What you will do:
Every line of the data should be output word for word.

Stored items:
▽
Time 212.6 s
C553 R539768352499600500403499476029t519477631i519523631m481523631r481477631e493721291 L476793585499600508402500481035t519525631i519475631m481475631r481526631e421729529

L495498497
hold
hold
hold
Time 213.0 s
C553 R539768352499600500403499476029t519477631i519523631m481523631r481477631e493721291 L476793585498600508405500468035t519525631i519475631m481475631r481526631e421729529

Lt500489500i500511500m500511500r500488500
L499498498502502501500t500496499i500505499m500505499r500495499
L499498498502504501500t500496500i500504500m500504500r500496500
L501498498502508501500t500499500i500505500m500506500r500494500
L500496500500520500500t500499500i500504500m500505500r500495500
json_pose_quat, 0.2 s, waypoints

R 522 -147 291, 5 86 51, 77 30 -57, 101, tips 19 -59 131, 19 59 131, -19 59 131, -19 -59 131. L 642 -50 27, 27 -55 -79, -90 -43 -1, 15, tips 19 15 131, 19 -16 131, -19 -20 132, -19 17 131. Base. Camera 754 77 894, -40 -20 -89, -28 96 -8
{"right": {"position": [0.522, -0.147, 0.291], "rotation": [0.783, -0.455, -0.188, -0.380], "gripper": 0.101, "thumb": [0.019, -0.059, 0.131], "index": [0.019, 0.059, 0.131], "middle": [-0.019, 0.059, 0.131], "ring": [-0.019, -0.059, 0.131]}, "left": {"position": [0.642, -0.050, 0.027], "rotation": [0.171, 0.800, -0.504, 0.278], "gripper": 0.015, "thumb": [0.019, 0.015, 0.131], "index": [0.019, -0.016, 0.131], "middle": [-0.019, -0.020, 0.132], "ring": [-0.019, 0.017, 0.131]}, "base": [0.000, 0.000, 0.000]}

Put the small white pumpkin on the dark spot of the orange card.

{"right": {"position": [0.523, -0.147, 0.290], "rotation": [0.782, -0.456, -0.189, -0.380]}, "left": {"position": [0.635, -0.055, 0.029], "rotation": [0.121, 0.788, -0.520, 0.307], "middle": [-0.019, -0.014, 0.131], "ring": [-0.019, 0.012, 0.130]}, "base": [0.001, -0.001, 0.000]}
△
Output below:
Time 212.6 s
C553 R539768352499600500403499476029t519477631i519523631m481523631r481477631e493721291 L476793585499600508402500481035t519525631i519475631m481475631r481526631e421729529

L495498497
hold
hold
hold
Time 213.0 s
C553 R539768352499600500403499476029t519477631i519523631m481523631r481477631e493721291 L476793585498600508405500468035t519525631i519475631m481475631r481526631e421729529

Lt500489500i500511500m500511500r500488500
L499498498502502501500t500496499i500505499m500505499r500495499
L499498498502504501500t500496500i500504500m500504500r500496500
L501498498502508501500t500499500i500505500m500506500r500494500
L500496500500520500500t500499500i500504500m500505500r500495500
json_pose_quat, 0.2 s, waypoints

R 522 -147 291, 5 86 51, 77 30 -57, 101, tips 19 -59 131, 19 59 131, -19 59 131, -19 -59 131. L 642 -50 27, 27 -55 -79, -90 -43 -1, 15, tips 19 15 131, 19 -16 131, -19 -20 132, -19 17 131. Base. Camera 754 77 894, -40 -20 -89, -28 96 -8
{"right": {"position": [0.522, -0.147, 0.291], "rotation": [0.783, -0.455, -0.188, -0.380], "gripper": 0.101, "thumb": [0.019, -0.059, 0.131], "index": [0.019, 0.059, 0.131], "middle": [-0.019, 0.059, 0.131], "ring": [-0.019, -0.059, 0.131]}, "left": {"position": [0.642, -0.050, 0.027], "rotation": [0.171, 0.800, -0.504, 0.278], "gripper": 0.015, "thumb": [0.019, 0.015, 0.131], "index": [0.019, -0.016, 0.131], "middle": [-0.019, -0.020, 0.132], "ring": [-0.019, 0.017, 0.131]}, "base": [0.000, 0.000, 0.000]}

Put the small white pumpkin on the dark spot of the orange card.

{"right": {"position": [0.523, -0.147, 0.290], "rotation": [0.782, -0.456, -0.189, -0.380]}, "left": {"position": [0.635, -0.055, 0.029], "rotation": [0.121, 0.788, -0.520, 0.307], "middle": [-0.019, -0.014, 0.131], "ring": [-0.019, 0.012, 0.130]}, "base": [0.001, -0.001, 0.000]}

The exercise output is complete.